The Ubuntu .deb packages should work on Ubuntu 16.04 and 17.04 and similar Linux distributions.

The Raspian .deb package was created on a Raspberry Pi 3 and will probably work on other ARM-based systems running Debian 9 (stretch) or similar Linux distributions.

The packages for macOS (Mac OS X) should work on at least 10.11 and 10.12 (El Capitan and Sierra).

The Mac OS and Linux .tar.gz packages are designed to be installed in /usr/local. You can install them in other locations, but then you need to set the GF_LIB_PATH environment variable:

    export GF_LIB_PATH=/usr/local/share/gf-3.9/lib

where /usr/local should be replaced with the path to the location where you unpacked the package.

Installing the latest release from source

GF is on Hackage, so under normal circumstances the prodedure is fairly simple:

  1. Install a recent version of the Haskell Platform, e.g. version 7.10.3 (see note 2 below)
  2. cabal update
  3. On Linux: install some C libraries from your Linux distribution (see note 1 below)
  4. cabal install gf

You can also download the full source package from here: gf-3.9.tar.gz.

Notes

The above steps installs GF for a single user. The executables are put in $HOME/.cabal/bin (or, with recent versions of the Haskell platform on Mac OS X, in $HOME/Library/Haskell/bin), so it is a good idea to put a line in your .bash_profile or .profile to add that directory to you path:

    PATH=$HOME/.cabal/bin:$PATH

or

    PATH=$HOME/Library/Haskell/bin:$PATH

Note 1. GF uses haskeline, which on Linux depends on some non-Haskell libraries that won't be installed automatically by cabal, and therefore need to be installed manually. Here is one way to do this:

Note 2. The GF source code has been updated to compile with GHC 8.2.1. Using older versions of GHC (e.g. 8.0.x and 7.10.3) should still work too.

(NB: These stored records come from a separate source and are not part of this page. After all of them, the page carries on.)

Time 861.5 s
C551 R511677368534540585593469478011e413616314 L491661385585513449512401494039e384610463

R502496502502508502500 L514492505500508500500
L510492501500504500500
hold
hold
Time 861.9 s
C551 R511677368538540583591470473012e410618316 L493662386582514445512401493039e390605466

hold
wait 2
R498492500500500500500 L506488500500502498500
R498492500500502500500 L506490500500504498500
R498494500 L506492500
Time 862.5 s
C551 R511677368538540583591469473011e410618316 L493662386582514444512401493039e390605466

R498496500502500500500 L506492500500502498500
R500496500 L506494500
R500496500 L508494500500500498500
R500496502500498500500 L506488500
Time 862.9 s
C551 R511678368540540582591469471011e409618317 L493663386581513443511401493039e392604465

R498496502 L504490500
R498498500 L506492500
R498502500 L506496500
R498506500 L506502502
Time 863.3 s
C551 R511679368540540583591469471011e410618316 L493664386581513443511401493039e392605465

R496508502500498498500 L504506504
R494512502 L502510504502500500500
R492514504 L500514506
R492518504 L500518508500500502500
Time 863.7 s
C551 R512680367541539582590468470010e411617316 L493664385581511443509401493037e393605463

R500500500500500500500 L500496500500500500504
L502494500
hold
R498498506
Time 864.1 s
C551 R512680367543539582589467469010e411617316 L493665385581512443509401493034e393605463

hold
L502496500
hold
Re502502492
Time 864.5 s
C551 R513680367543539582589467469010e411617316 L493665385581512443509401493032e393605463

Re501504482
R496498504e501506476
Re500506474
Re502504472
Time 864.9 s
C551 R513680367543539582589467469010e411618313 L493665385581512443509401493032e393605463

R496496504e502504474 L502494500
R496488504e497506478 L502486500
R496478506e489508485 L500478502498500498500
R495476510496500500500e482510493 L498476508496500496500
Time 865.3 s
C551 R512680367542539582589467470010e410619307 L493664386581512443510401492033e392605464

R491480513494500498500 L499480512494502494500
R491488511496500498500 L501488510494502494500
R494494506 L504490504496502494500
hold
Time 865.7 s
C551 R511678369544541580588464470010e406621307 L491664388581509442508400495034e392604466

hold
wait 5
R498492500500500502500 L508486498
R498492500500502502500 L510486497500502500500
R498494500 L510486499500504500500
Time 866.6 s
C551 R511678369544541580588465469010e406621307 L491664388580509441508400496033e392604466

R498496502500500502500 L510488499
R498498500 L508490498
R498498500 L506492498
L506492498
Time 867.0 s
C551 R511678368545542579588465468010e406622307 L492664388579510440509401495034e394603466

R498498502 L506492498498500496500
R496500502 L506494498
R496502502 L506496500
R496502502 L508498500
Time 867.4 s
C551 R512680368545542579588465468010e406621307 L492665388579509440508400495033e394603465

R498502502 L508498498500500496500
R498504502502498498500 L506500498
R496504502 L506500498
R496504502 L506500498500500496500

Installing from the latest developer source code

The first time:

    git clone https://github.com/GrammaticalFramework/gf-core.git
    cd gf-core
    cabal install

and

    git clone https://github.com/GrammaticalFramework/gf-rgl.git
    cd gf-rgl
    make

Subsequently:

    cd gf-core
    git pull
    cabal install

and

    cd gf-rgl
    git pull
    make

The above notes for installing from source apply also in these cases. For more info on working with the GF source code, see the GF Developers Guide.

Using Stack

You can also use Stack to compile GF, just replace cabal install above with stack install (assuming you already have Stack set up).